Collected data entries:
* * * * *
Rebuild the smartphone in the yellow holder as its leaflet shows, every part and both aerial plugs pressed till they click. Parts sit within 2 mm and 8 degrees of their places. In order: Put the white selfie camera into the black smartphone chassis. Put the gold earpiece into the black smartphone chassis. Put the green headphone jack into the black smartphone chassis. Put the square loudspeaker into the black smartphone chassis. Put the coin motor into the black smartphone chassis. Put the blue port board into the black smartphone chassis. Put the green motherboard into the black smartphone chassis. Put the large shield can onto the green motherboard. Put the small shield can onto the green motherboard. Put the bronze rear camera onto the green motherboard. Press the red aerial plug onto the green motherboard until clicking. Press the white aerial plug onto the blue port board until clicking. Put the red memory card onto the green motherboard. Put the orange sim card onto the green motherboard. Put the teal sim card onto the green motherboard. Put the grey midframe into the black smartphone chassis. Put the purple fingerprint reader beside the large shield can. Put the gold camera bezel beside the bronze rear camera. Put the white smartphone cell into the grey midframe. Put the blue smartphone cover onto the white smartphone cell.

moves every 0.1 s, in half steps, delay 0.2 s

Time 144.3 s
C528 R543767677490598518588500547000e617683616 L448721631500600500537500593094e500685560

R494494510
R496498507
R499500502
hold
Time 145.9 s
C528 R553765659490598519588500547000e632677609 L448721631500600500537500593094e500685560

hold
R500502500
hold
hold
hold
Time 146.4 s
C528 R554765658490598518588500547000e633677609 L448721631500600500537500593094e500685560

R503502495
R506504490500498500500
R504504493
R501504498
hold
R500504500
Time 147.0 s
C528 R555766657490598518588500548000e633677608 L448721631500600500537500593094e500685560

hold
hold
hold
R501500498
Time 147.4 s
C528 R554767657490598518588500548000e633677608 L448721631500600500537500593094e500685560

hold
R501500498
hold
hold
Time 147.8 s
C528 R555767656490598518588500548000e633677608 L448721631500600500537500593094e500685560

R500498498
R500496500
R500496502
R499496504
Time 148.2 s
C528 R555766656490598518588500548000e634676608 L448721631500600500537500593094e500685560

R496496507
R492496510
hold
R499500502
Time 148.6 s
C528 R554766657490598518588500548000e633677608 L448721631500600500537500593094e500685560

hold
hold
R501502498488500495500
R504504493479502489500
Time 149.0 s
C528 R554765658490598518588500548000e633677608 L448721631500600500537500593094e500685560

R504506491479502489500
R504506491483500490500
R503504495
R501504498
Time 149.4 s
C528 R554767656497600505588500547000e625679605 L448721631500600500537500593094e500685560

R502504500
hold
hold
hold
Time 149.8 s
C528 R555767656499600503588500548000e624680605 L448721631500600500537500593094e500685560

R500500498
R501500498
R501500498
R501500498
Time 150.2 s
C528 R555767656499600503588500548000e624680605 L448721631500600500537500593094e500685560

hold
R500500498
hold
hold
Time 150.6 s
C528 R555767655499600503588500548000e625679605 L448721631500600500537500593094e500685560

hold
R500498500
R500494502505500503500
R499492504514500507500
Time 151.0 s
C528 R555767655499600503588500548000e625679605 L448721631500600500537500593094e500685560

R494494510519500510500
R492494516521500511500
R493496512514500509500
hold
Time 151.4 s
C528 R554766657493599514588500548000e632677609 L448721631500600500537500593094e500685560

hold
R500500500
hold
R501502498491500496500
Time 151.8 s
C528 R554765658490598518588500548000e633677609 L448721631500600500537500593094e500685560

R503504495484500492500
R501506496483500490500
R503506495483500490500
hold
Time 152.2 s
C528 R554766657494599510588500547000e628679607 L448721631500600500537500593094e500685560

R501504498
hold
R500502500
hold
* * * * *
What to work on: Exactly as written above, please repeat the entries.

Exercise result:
Rebuild the smartphone in the yellow holder as its leaflet shows, every part and both aerial plugs pressed till they click. Parts sit within 2 mm and 8 degrees of their places. In order: Put the white selfie camera into the black smartphone chassis. Put the gold earpiece into the black smartphone chassis. Put the green headphone jack into the black smartphone chassis. Put the square loudspeaker into the black smartphone chassis. Put the coin motor into the black smartphone chassis. Put the blue port board into the black smartphone chassis. Put the green motherboard into the black smartphone chassis. Put the large shield can onto the green motherboard. Put the small shield can onto the green motherboard. Put the bronze rear camera onto the green motherboard. Press the red aerial plug onto the green motherboard until clicking. Press the white aerial plug onto the blue port board until clicking. Put the red memory card onto the green motherboard. Put the orange sim card onto the green motherboard. Put the teal sim card onto the green motherboard. Put the grey midframe into the black smartphone chassis. Put the purple fingerprint reader beside the large shield can. Put the gold camera bezel beside the bronze rear camera. Put the white smartphone cell into the grey midframe. Put the blue smartphone cover onto the white smartphone cell.

moves every 0.1 s, in half steps, delay 0.2 s

Time 144.3 s
C528 R543767677490598518588500547000e617683616 L448721631500600500537500593094e500685560

R494494510
R496498507
R499500502
hold
Time 145.9 s
C528 R553765659490598519588500547000e632677609 L448721631500600500537500593094e500685560

hold
R500502500
hold
hold
hold
Time 146.4 s
C528 R554765658490598518588500547000e633677609 L448721631500600500537500593094e500685560

R503502495
R506504490500498500500
R504504493
R501504498
hold
R500504500
Time 147.0 s
C528 R555766657490598518588500548000e633677608 L448721631500600500537500593094e500685560

hold
hold
hold
R501500498
Time 147.4 s
C528 R554767657490598518588500548000e633677608 L448721631500600500537500593094e500685560

hold
R501500498
hold
hold
Time 147.8 s
C528 R555767656490598518588500548000e633677608 L448721631500600500537500593094e500685560

R500498498
R500496500
R500496502
R499496504
Time 148.2 s
C528 R555766656490598518588500548000e634676608 L448721631500600500537500593094e500685560

R496496507
R492496510
hold
R499500502
Time 148.6 s
C528 R554766657490598518588500548000e633677608 L448721631500600500537500593094e500685560

hold
hold
R501502498488500495500
R504504493479502489500
Time 149.0 s
C528 R554765658490598518588500548000e633677608 L448721631500600500537500593094e500685560

R504506491479502489500
R504506491483500490500
R503504495
R501504498
Time 149.4 s
C528 R554767656497600505588500547000e625679605 L448721631500600500537500593094e500685560

R502504500
hold
hold
hold
Time 149.8 s
C528 R555767656499600503588500548000e624680605 L448721631500600500537500593094e500685560

R500500498
R501500498
R501500498
R501500498
Time 150.2 s
C528 R555767656499600503588500548000e624680605 L448721631500600500537500593094e500685560

hold
R500500498
hold
hold
Time 150.6 s
C528 R555767655499600503588500548000e625679605 L448721631500600500537500593094e500685560

hold
R500498500
R500494502505500503500
R499492504514500507500
Time 151.0 s
C528 R555767655499600503588500548000e625679605 L448721631500600500537500593094e500685560

R494494510519500510500
R492494516521500511500
R493496512514500509500
hold
Time 151.4 s
C528 R554766657493599514588500548000e632677609 L448721631500600500537500593094e500685560

hold
R500500500
hold
R501502498491500496500
Time 151.8 s
C528 R554765658490598518588500548000e633677609 L448721631500600500537500593094e500685560

R503504495484500492500
R501506496483500490500
R503506495483500490500
hold
Time 152.2 s
C528 R554766657494599510588500547000e628679607 L448721631500600500537500593094e500685560

R501504498
hold
R500502500
hold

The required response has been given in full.